Singular matrix handling

The inverse formula fails at singular matrices, but the adjugate interpretation still makes sense:

  • rank N-1: the adjugate is rank 1 and can be reconstructed from an SVD
  • rank \le N-2: the adjugate vanishes

PyTorch’s linalg_det_backward handles this regime by reconstructing the leave-one-out singular-value products together with the orientation/phase factor coming from U and V^{\mathsf{H}}.

2. slogdet

Forward Definition

(\operatorname{sign}, \operatorname{logabsdet}) = \operatorname{slogdet}(A).

If w = \operatorname{tr}(A^{-1}\dot{A}), then in the complex case

\dot{\operatorname{logabsdet}} = \operatorname{Re}(w), \qquad \dot{\operatorname{sign}} = i \operatorname{Im}(w)\operatorname{sign}.

Reverse Rule

For the differentiable log-magnitude path:

  • real case:

\bar{A} = \overline{\operatorname{logabsdet}} \cdot A^{-\mathsf{T}}

  • complex case:

\bar{A} = g \cdot A^{-\mathsf{H}}, \qquad g = \overline{\operatorname{logabsdet}} - i \operatorname{Im}(\overline{\operatorname{sign}}^* \operatorname{sign}).

slogdet is not differentiable at singular matrices because \operatorname{logabsdet} = -\infty there.

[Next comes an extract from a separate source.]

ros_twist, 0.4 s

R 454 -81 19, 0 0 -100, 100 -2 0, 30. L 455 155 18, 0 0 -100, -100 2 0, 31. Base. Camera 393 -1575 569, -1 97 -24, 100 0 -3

Implementation Correspondence

  • tenferro-rs/docs/AD/det.md keeps both det and slogdet in one note and discusses the singular adjugate path explicitly.
  • PyTorch’s linalg_det_jvp, linalg_det_backward, slogdet_jvp, and slogdet_backward implement the same split and use solves rather than explicit inverses.

Verification

  • compare primal det(A) and slogdet(A) with direct evaluation
  • compare JVP/VJP against finite differences away from singularity

References

  1. C. G. J. Jacobi, “De formatione et proprietatibus determinantium,” 1841.
  2. M. B. Giles, “An extended collection of matrix derivative results for forward and reverse mode AD,” 2008.

DB Families

### det/identity

The DB publishes the determinant value directly.

### slogdet/identity

The DB publishes the differentiable slogdet observable directly.